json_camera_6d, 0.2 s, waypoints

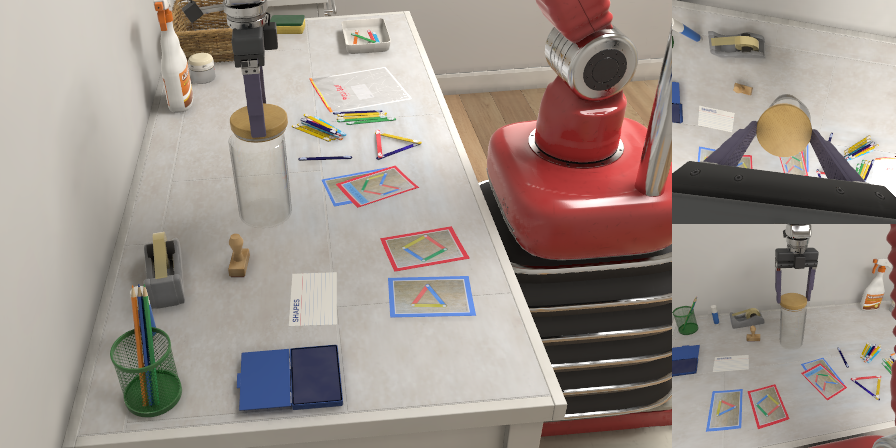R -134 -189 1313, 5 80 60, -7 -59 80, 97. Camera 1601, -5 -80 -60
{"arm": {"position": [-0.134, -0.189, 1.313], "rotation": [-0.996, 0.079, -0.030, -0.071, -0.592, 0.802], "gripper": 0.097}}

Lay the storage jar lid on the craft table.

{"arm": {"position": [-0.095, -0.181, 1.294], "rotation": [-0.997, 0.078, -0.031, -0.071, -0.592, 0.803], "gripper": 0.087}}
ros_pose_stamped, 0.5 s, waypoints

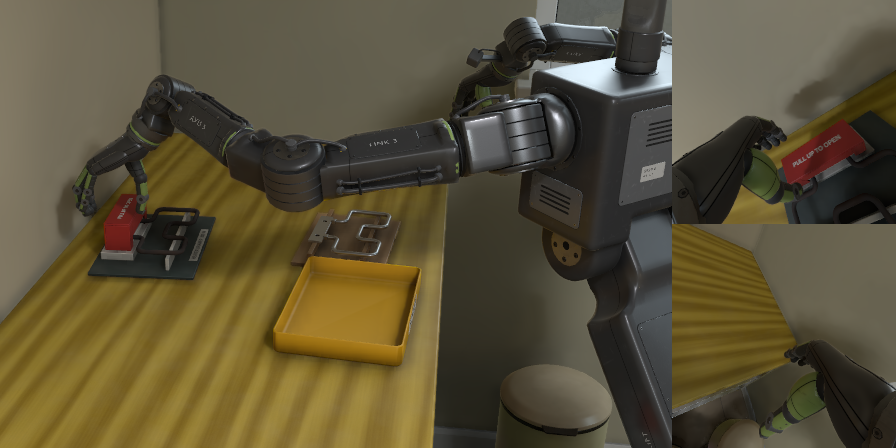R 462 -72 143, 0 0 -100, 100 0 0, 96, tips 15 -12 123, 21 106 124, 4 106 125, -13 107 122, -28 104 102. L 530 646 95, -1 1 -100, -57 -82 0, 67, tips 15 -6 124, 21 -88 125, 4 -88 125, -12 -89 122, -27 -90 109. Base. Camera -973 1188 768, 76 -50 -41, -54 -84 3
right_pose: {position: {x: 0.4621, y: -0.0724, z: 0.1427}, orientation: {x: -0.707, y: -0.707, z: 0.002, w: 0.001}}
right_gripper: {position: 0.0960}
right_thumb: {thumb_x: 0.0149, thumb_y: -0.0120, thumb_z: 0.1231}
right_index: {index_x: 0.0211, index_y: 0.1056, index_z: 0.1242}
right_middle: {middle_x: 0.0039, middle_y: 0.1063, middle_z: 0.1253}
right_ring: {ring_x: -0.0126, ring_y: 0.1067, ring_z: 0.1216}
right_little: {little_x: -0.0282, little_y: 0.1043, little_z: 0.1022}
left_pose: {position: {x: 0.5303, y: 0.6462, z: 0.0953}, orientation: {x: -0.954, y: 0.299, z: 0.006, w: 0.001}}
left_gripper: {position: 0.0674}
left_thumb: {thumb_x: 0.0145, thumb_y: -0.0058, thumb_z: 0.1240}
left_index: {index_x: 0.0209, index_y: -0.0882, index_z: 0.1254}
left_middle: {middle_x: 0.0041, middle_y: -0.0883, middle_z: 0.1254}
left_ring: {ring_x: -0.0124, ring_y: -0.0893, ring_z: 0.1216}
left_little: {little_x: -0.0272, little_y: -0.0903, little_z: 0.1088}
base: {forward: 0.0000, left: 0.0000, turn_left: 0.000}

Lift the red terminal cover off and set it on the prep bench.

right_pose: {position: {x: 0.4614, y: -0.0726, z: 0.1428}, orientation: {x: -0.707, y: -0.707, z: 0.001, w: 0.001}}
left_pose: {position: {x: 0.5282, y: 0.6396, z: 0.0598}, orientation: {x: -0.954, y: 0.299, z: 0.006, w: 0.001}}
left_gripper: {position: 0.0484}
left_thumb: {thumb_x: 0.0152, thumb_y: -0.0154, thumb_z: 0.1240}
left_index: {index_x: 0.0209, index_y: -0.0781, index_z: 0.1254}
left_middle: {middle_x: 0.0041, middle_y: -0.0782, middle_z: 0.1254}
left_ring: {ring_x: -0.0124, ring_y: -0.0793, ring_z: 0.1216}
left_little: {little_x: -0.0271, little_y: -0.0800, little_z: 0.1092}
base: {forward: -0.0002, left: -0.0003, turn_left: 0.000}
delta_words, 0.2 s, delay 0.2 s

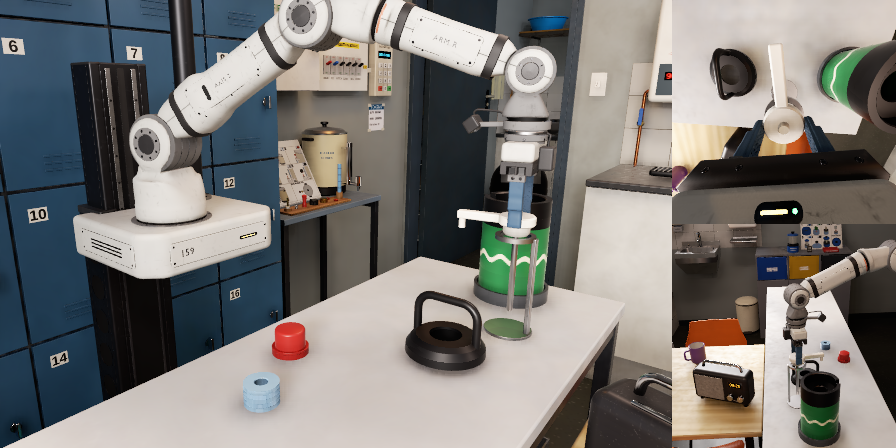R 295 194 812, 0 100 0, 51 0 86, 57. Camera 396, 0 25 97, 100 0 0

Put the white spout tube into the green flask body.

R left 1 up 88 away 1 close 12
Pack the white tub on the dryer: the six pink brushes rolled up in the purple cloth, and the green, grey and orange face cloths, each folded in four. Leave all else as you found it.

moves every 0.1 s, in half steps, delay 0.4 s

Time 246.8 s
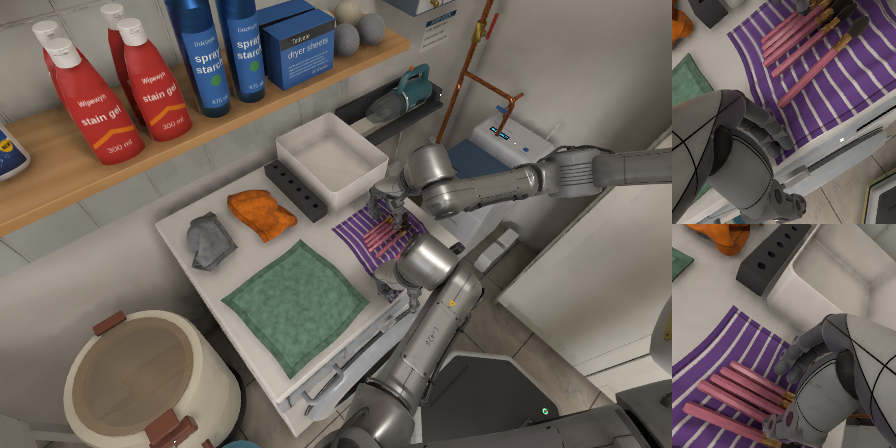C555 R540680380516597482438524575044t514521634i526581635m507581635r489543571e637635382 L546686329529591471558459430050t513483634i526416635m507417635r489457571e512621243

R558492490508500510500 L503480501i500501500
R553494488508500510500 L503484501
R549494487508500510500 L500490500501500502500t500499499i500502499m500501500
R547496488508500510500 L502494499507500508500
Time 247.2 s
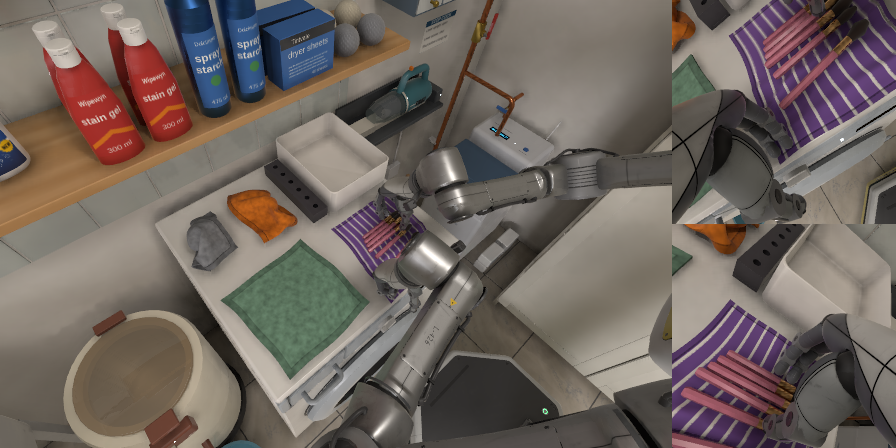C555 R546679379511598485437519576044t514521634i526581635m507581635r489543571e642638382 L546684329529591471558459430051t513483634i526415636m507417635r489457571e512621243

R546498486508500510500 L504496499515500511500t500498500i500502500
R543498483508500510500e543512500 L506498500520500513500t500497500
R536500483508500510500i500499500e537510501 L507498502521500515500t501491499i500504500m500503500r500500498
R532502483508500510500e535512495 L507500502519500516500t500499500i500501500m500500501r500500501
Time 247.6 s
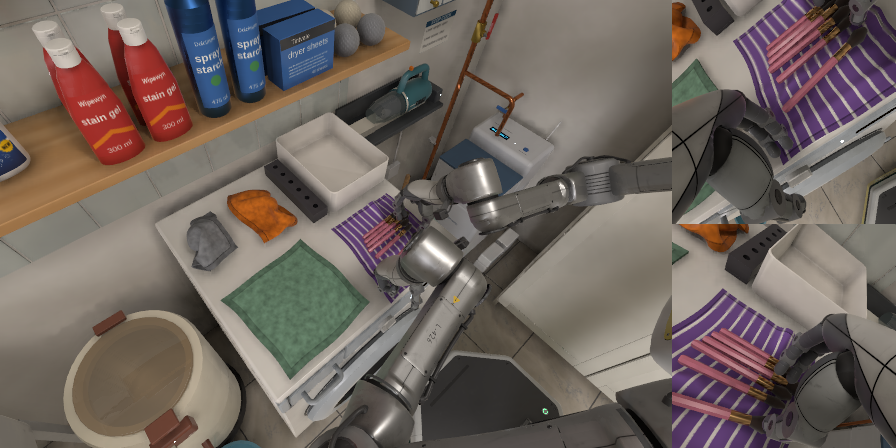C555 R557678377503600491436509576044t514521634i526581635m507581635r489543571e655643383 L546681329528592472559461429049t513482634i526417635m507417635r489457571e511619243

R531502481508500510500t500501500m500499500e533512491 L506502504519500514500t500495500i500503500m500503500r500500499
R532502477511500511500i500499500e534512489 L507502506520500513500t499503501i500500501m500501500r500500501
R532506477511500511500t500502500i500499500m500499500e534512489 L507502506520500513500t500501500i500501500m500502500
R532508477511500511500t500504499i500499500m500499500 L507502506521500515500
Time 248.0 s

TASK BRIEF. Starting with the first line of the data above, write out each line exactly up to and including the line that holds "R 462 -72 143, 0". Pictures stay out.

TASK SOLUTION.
json_camera_6d, 0.2 s, waypoints

R -134 -189 1313, 5 80 60, -7 -59 80, 97. Camera 1601, -5 -80 -60
{"arm": {"position": [-0.134, -0.189, 1.313], "rotation": [-0.996, 0.079, -0.030, -0.071, -0.592, 0.802], "gripper": 0.097}}

Lay the storage jar lid on the craft table.

{"arm": {"position": [-0.095, -0.181, 1.294], "rotation": [-0.997, 0.078, -0.031, -0.071, -0.592, 0.803], "gripper": 0.087}}
ros_pose_stamped, 0.5 s, waypoints

R 462 -72 143, 0 0 -100, 100 0 0, 96, tips 15 -12 123, 21 106 124, 4 106 125, -13 107 122, -28 104 102. L 530 646 95, -1 1 -100, -57 -82 0, 67, tips 15 -6 124, 21 -88 125, 4 -88 125, -12 -89 122, -27 -90 109. Base. Camera -973 1188 768, 76 -50 -41, -54 -84 3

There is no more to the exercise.